Tools such as shovels should be sharpened also. You will be amazed at how much easier they will cut into the soil. A file or angle grinder will do the job. Don’t forget the handles by running some sandpaper over them and then lightly coating with linseed oil.

Most of the cottage plants or herbaceous plants will have died down and need to be cut back to ground level. Some plants may already have healthy new shoots emerging at the base such as Salvia, sedum, Shasta daisy, pentstemons, day lily and euphorbia. This can also apply to most native grasses.

Pots of annuals should be glowing now. Keep up with the liquid fertilising every week.
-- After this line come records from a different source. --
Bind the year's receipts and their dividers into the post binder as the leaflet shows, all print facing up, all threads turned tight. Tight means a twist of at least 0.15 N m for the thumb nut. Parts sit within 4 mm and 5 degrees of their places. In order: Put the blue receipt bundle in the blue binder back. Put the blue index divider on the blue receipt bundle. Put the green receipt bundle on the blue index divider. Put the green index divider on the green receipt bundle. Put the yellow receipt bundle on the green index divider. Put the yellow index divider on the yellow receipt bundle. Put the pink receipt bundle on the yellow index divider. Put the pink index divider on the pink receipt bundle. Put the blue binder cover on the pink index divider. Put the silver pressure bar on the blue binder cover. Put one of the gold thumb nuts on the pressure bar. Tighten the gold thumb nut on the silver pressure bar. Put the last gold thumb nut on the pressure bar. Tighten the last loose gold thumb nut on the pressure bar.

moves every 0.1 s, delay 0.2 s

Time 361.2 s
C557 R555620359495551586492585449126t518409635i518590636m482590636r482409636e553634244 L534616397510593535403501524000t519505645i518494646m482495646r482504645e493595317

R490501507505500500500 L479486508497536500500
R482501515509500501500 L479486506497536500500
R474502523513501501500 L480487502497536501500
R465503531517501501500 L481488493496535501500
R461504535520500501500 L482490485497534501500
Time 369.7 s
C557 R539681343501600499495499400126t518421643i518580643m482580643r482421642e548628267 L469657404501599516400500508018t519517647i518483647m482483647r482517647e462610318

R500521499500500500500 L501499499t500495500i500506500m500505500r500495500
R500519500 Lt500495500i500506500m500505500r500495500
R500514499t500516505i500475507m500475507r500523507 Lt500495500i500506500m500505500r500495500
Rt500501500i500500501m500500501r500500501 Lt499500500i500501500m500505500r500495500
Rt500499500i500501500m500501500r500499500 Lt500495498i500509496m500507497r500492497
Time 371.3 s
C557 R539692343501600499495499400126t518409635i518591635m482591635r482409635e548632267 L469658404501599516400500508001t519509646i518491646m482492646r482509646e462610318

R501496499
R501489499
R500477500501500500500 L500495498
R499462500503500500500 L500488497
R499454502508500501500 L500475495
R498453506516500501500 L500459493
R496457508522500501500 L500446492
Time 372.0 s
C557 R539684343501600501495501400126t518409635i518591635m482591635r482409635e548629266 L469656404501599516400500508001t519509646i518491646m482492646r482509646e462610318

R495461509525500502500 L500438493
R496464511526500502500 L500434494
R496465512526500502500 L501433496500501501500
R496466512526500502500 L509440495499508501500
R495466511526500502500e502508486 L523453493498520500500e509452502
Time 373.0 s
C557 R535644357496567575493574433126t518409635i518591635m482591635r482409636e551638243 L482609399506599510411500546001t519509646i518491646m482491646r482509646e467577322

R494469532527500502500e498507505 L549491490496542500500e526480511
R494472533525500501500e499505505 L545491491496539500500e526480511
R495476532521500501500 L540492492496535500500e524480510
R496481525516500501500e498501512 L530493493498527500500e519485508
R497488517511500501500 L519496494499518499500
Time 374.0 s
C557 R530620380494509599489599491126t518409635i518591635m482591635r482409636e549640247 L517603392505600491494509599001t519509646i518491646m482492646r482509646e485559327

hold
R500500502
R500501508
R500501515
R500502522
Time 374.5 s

Look around the garden. Notice any dull spots? Lots of native plants like Grevillea, Croweas, Eremophila, Banksia, Eriostemon (Phylotheca) and Geralton wax are flowering now. They attract birds to the garden and are generally very hardy.

Plant a second crop of your broccoli, cauliflower, cabbage seedlings to spread out the cropping. Nothing worse than having 6 cabbages all ready in the same week!

Plant some rhubarb, onions, pak choy, coriander and silverbeet. Try the rainbow silverbeet. Fantastic yellow, pink orange and red stems light up any veggie patch. However they all go white when cooked.

Find space in the garden for a daphne or osmanthus. The fragrance is divine and will make a winter garden so inviting.

Helleborus are in flower now. They are great for shady parts of the garden or under deciduous trees.